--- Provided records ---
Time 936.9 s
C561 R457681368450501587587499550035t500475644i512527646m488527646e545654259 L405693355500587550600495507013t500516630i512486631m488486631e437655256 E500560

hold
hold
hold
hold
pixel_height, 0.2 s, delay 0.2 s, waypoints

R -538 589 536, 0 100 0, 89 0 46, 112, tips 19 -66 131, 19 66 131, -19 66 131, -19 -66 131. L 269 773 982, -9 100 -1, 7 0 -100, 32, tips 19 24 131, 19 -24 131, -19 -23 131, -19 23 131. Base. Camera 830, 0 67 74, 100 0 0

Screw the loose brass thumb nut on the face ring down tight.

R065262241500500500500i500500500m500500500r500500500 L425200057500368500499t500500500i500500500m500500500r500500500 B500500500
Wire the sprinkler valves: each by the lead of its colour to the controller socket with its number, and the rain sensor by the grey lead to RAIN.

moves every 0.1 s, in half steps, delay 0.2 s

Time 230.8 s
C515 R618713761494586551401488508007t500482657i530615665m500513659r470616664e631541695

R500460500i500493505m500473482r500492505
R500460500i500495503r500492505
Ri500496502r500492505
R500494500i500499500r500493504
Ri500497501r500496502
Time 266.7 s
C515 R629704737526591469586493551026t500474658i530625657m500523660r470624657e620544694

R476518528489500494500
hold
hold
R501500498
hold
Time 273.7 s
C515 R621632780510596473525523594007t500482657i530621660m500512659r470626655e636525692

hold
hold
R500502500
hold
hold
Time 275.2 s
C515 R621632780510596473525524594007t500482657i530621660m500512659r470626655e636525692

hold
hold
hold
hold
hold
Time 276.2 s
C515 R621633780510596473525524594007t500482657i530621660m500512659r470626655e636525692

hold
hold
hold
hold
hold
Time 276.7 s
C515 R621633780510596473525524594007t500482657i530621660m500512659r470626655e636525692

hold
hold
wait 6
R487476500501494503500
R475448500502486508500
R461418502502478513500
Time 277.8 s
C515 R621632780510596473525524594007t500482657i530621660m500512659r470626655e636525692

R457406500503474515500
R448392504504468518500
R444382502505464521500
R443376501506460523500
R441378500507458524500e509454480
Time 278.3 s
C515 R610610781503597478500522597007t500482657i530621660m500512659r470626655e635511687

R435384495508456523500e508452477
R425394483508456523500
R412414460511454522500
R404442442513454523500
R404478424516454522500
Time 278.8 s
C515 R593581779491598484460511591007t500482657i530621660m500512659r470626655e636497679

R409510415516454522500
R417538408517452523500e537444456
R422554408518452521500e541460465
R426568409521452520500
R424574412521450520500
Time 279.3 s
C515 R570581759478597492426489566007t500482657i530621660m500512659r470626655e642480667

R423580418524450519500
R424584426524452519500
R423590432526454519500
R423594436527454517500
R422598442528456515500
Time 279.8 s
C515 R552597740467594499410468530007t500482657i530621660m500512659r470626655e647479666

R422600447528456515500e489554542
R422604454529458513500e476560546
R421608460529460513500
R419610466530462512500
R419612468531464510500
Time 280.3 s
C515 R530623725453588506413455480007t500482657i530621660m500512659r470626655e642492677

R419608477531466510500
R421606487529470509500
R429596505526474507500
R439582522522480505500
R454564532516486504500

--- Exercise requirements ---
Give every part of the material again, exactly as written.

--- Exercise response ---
Time 936.9 s
C561 R457681368450501587587499550035t500475644i512527646m488527646e545654259 L405693355500587550600495507013t500516630i512486631m488486631e437655256 E500560

hold
hold
hold
hold
pixel_height, 0.2 s, delay 0.2 s, waypoints

R -538 589 536, 0 100 0, 89 0 46, 112, tips 19 -66 131, 19 66 131, -19 66 131, -19 -66 131. L 269 773 982, -9 100 -1, 7 0 -100, 32, tips 19 24 131, 19 -24 131, -19 -23 131, -19 23 131. Base. Camera 830, 0 67 74, 100 0 0

Screw the loose brass thumb nut on the face ring down tight.

R065262241500500500500i500500500m500500500r500500500 L425200057500368500499t500500500i500500500m500500500r500500500 B500500500
Wire the sprinkler valves: each by the lead of its colour to the controller socket with its number, and the rain sensor by the grey lead to RAIN.

moves every 0.1 s, in half steps, delay 0.2 s

Time 230.8 s
C515 R618713761494586551401488508007t500482657i530615665m500513659r470616664e631541695

R500460500i500493505m500473482r500492505
R500460500i500495503r500492505
Ri500496502r500492505
R500494500i500499500r500493504
Ri500497501r500496502
Time 266.7 s
C515 R629704737526591469586493551026t500474658i530625657m500523660r470624657e620544694

R476518528489500494500
hold
hold
R501500498
hold
Time 273.7 s
C515 R621632780510596473525523594007t500482657i530621660m500512659r470626655e636525692

hold
hold
R500502500
hold
hold
Time 275.2 s
C515 R621632780510596473525524594007t500482657i530621660m500512659r470626655e636525692

hold
hold
hold
hold
hold
Time 276.2 s
C515 R621633780510596473525524594007t500482657i530621660m500512659r470626655e636525692

hold
hold
hold
hold
hold
Time 276.7 s
C515 R621633780510596473525524594007t500482657i530621660m500512659r470626655e636525692

hold
hold
wait 6
R487476500501494503500
R475448500502486508500
R461418502502478513500
Time 277.8 s
C515 R621632780510596473525524594007t500482657i530621660m500512659r470626655e636525692

R457406500503474515500
R448392504504468518500
R444382502505464521500
R443376501506460523500
R441378500507458524500e509454480
Time 278.3 s
C515 R610610781503597478500522597007t500482657i530621660m500512659r470626655e635511687

R435384495508456523500e508452477
R425394483508456523500
R412414460511454522500
R404442442513454523500
R404478424516454522500
Time 278.8 s
C515 R593581779491598484460511591007t500482657i530621660m500512659r470626655e636497679

R409510415516454522500
R417538408517452523500e537444456
R422554408518452521500e541460465
R426568409521452520500
R424574412521450520500
Time 279.3 s
C515 R570581759478597492426489566007t500482657i530621660m500512659r470626655e642480667

R423580418524450519500
R424584426524452519500
R423590432526454519500
R423594436527454517500
R422598442528456515500
Time 279.8 s
C515 R552597740467594499410468530007t500482657i530621660m500512659r470626655e647479666

R422600447528456515500e489554542
R422604454529458513500e476560546
R421608460529460513500
R419610466530462512500
R419612468531464510500
Time 280.3 s
C515 R530623725453588506413455480007t500482657i530621660m500512659r470626655e642492677

R419608477531466510500
R421606487529470509500
R429596505526474507500
R439582522522480505500
R454564532516486504500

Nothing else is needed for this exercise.